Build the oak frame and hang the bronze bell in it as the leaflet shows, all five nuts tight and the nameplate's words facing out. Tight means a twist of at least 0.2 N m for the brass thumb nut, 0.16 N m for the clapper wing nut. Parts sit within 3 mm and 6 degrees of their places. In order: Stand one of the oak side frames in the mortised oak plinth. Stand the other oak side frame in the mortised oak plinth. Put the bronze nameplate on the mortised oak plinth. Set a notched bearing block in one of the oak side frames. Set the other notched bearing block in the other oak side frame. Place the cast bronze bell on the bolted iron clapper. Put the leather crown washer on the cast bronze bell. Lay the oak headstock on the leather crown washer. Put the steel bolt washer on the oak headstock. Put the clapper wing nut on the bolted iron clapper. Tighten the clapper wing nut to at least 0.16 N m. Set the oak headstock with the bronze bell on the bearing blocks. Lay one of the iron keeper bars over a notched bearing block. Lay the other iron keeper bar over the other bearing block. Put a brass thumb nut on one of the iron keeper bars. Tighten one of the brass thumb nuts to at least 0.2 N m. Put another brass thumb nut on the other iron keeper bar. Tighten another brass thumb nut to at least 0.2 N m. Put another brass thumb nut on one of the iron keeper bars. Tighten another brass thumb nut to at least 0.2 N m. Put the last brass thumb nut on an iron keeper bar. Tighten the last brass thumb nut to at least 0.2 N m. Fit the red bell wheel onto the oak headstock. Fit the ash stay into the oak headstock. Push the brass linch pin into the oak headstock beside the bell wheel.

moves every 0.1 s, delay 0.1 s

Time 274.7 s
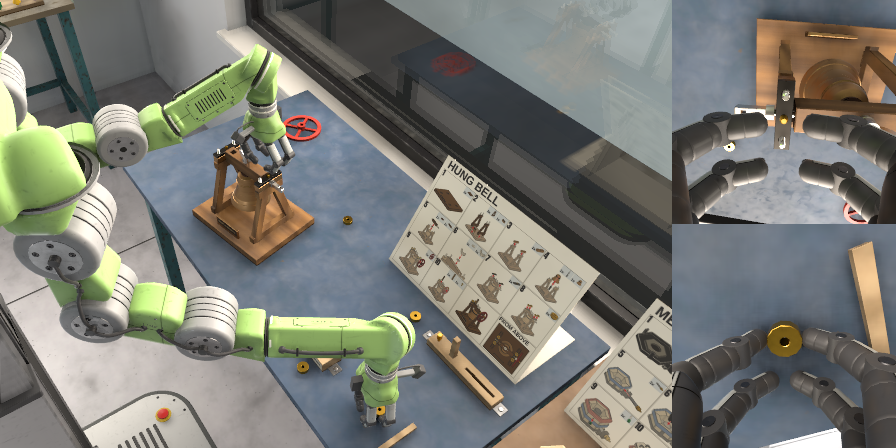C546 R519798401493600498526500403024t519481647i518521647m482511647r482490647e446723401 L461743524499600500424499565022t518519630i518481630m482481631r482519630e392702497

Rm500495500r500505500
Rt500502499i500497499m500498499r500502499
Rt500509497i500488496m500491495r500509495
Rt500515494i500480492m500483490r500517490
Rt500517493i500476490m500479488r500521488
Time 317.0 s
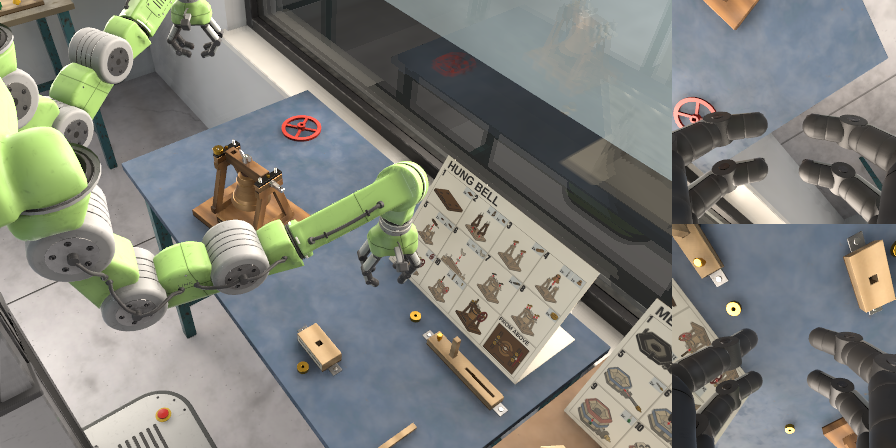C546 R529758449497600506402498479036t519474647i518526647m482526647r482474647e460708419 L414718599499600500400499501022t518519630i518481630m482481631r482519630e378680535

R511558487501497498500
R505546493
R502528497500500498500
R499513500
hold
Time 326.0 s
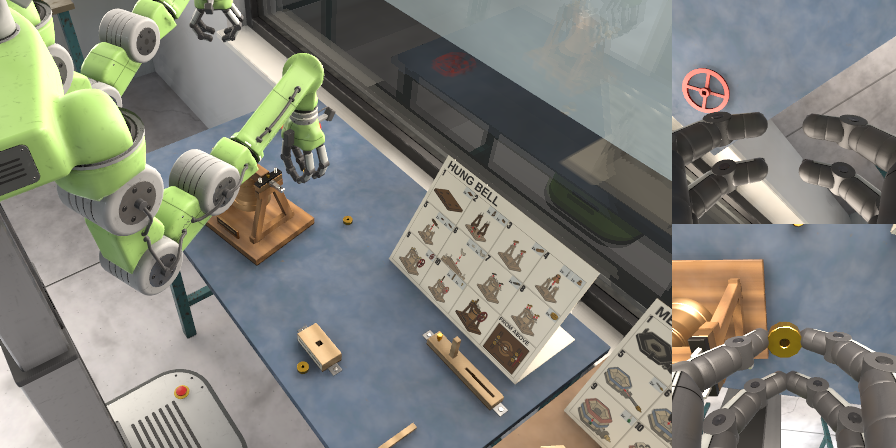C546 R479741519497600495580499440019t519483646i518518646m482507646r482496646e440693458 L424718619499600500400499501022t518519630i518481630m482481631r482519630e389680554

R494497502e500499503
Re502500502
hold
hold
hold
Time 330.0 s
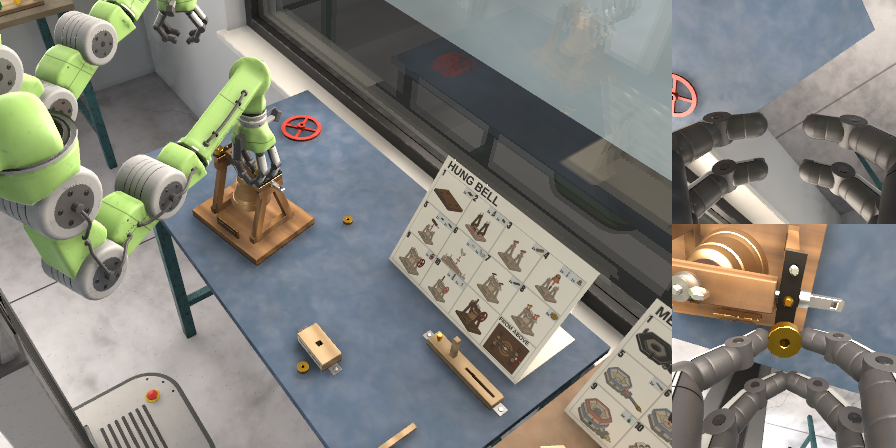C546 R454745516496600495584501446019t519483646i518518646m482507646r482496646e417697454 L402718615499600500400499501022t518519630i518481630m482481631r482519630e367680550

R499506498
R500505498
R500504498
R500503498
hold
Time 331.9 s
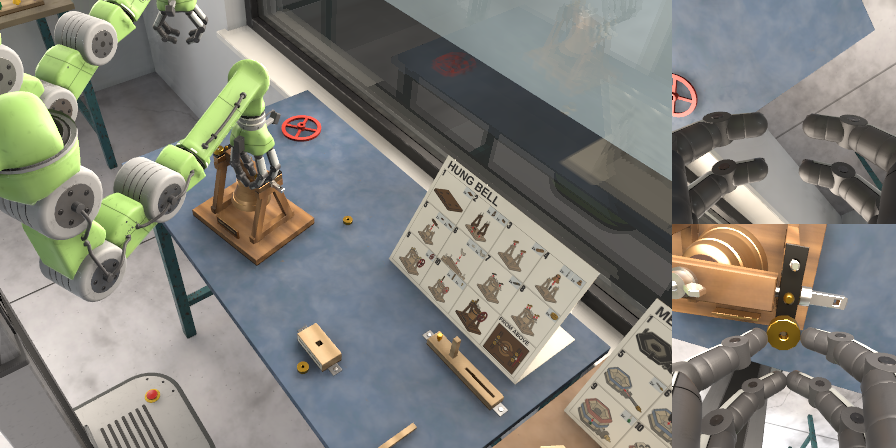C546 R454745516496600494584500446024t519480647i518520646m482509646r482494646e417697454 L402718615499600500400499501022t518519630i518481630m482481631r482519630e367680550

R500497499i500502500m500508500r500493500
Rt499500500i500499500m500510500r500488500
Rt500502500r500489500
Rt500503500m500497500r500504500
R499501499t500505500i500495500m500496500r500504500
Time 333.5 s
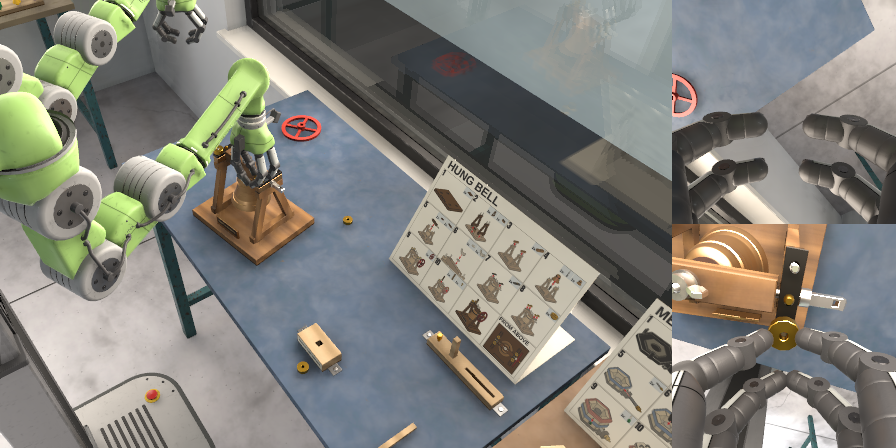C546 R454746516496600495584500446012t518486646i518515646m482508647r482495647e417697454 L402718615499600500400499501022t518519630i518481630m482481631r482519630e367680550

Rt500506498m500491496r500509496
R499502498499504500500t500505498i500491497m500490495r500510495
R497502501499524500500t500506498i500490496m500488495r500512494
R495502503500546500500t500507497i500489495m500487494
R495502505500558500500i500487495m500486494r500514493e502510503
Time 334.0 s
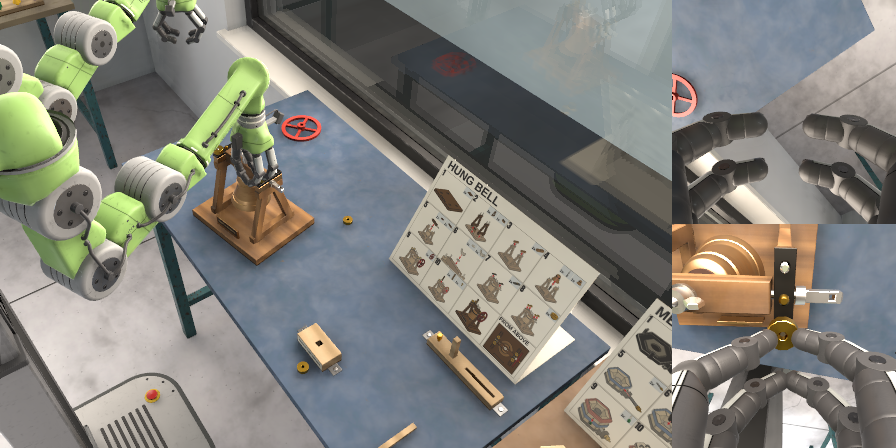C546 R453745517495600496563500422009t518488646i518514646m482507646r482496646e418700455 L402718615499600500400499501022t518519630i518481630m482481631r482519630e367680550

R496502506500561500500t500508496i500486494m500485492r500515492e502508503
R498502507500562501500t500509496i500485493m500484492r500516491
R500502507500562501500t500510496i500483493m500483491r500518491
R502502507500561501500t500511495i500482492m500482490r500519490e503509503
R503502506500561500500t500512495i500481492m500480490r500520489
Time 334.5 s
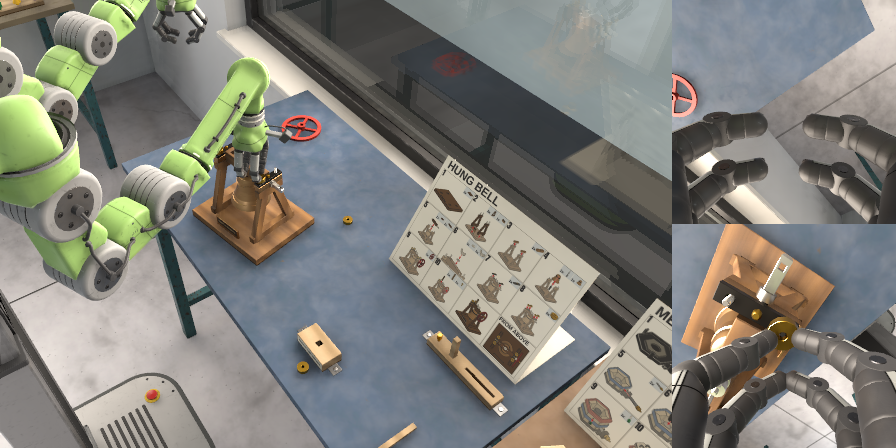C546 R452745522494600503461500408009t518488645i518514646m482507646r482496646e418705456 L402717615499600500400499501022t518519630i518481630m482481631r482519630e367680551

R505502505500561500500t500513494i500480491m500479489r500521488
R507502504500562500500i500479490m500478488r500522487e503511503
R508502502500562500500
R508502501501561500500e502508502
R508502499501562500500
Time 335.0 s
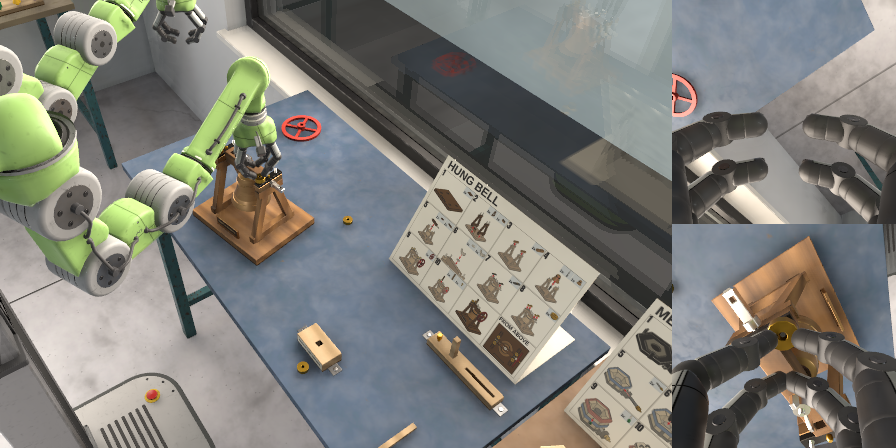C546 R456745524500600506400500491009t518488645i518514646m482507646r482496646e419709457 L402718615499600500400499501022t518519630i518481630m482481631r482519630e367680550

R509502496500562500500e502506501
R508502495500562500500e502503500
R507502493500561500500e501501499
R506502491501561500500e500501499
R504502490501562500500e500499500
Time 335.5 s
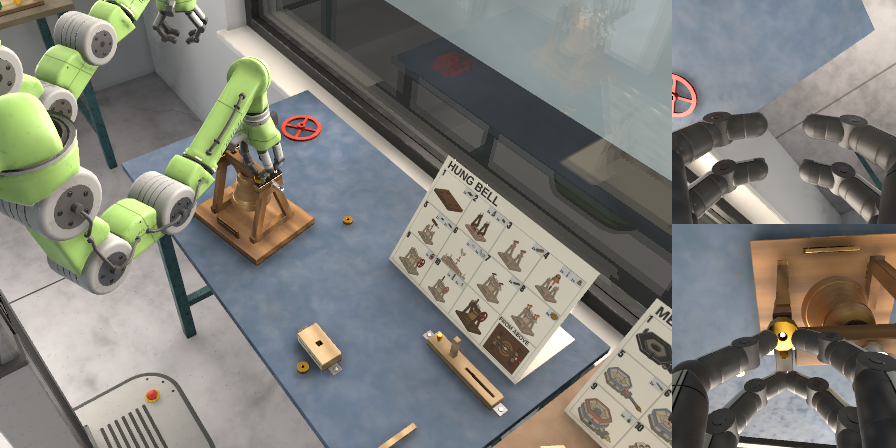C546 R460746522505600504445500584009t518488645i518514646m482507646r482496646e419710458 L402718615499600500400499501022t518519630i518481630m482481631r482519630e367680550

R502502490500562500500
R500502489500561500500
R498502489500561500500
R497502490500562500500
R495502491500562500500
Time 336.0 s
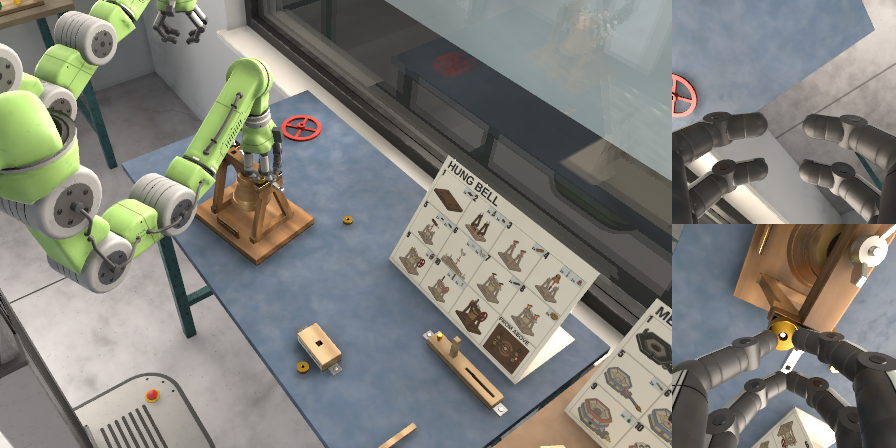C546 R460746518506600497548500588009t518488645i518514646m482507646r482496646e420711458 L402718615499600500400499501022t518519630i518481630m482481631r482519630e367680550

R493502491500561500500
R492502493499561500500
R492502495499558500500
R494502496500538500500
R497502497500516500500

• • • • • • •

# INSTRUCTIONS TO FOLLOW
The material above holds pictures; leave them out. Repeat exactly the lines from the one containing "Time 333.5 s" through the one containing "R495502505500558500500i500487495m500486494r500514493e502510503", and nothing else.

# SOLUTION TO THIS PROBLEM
Time 333.5 s
C546 R454746516496600495584500446012t518486646i518515646m482508647r482495647e417697454 L402718615499600500400499501022t518519630i518481630m482481631r482519630e367680550

Rt500506498m500491496r500509496
R499502498499504500500t500505498i500491497m500490495r500510495
R497502501499524500500t500506498i500490496m500488495r500512494
R495502503500546500500t500507497i500489495m500487494
R495502505500558500500i500487495m500486494r500514493e502510503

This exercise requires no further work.